I am switching from Tresiba to Omnipod in a couple days. Meeting with my endo and wanted to get ahead of the dosing.
If I am taking 16 Units of Tresiba do you merely divide my 24 and reduce by 20% to get your basals?
I am assuming you start with one basal before you make schedule?
Before Tresiba I was on Lantus 22-24 units. Does anyone have a conversion chart the doctor uses?
Would I be better using my Lantus or Tresiba dosing?
This is a conservative and safe starting point. You will make many adjustments to find a reliable and repeatable basal profile. Be aware that you will not be arriving at the perfect basal profile and dose for you. Once you get into the right glucose “neighborhood” then you’ll be able to make smaller nudges with insulin and glucose to guide your glucose levels. Things change – it’s the nature of any glucose metabolism, including one with diabetes.
Keep notes, check your blood glucose often, try to eat some consistent meals. Repeating meals is helpful.
Will you be using a continuous glucose monitor? They are a big help when setting up a new regimen like you’re doing.
@Terry4 has great advise; keep records and adjust as you go.
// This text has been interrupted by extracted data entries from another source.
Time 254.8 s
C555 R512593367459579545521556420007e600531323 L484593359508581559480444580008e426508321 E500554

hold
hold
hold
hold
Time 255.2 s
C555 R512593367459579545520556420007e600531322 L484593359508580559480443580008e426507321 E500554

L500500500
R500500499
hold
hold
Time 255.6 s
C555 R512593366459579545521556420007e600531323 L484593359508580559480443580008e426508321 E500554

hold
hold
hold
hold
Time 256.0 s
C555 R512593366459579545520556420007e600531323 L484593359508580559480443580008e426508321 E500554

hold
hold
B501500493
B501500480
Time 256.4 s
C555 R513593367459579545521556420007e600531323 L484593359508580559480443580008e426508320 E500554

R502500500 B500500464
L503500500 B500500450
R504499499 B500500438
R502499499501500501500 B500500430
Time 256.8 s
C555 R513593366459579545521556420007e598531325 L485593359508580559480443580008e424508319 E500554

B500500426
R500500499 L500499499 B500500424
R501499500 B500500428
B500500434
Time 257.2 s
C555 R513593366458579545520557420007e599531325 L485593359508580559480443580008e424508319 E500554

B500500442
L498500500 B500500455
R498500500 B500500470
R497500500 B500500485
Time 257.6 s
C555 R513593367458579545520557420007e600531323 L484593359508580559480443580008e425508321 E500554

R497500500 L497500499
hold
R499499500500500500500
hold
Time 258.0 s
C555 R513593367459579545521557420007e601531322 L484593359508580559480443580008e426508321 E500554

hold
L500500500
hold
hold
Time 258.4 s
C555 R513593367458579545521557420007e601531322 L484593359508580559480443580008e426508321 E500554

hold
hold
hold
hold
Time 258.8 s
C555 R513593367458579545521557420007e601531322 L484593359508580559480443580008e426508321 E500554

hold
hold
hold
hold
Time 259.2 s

I have five basal rates set up in my PDM (Omnipod Personal Diabetes Manager) which help to keep my basal rate flat throughout the 24 hour day. You’ll have a lot more to setup, such as your insulin to carb ratio (which can vary throughout the day), insulin duration, … your endo or Omnipod trainer will help you set all of this up, using your past glucose/insulin history.
One great resource, in addition to TuDiabetes, is Pumping Insulin by John Walsh.
My son started pumping with OmniPod about 11 years ago. I’m pretty sure his basal started as you suggest. His current basal program is also pretty flat at the moment.
When he first started pumping, we had to make a lot of adjustments to his basal program. I suspect growth played a big part in this need - he required much more insulin leading up to bedtime and shortly after going to bed, for example. He was four, though, so everything was much more precarious by comparison to what his needs are now.
Good luck! Report back and let us know how it goes!!
I just switched to an omnipod a couple weeks ago from mdf. Right now I have two profiles 0.50 from 12am to 6am and 0.65 throughout the rest of the day.
I am noticing a jump of about 80 points from 2am to 5am. Assuming this is dawn phenomenon.
If my ISF is 40 do I adjust a block between 12-3am to be equal to 2 whole units to counteract the DP?
I also tend to spike 40 points upon waking up. Any suggestions around this? It has been frustrating trying to basal test as I seem to get different results depending where the pod is.
Are adjustments usually recommended in .10 increments? I am on a dexcom which helps.